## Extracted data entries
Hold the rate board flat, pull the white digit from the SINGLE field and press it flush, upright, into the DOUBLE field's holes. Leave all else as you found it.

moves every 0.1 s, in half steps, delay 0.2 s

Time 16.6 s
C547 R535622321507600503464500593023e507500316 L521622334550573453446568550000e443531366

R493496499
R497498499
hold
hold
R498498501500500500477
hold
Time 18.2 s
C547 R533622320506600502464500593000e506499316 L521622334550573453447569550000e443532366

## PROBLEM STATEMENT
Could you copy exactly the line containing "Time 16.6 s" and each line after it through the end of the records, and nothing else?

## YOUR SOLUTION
Time 16.6 s
C547 R535622321507600503464500593023e507500316 L521622334550573453446568550000e443531366

R493496499
R497498499
hold
hold
R498498501500500500477
hold
Time 18.2 s
C547 R533622320506600502464500593000e506499316 L521622334550573453447569550000e443532366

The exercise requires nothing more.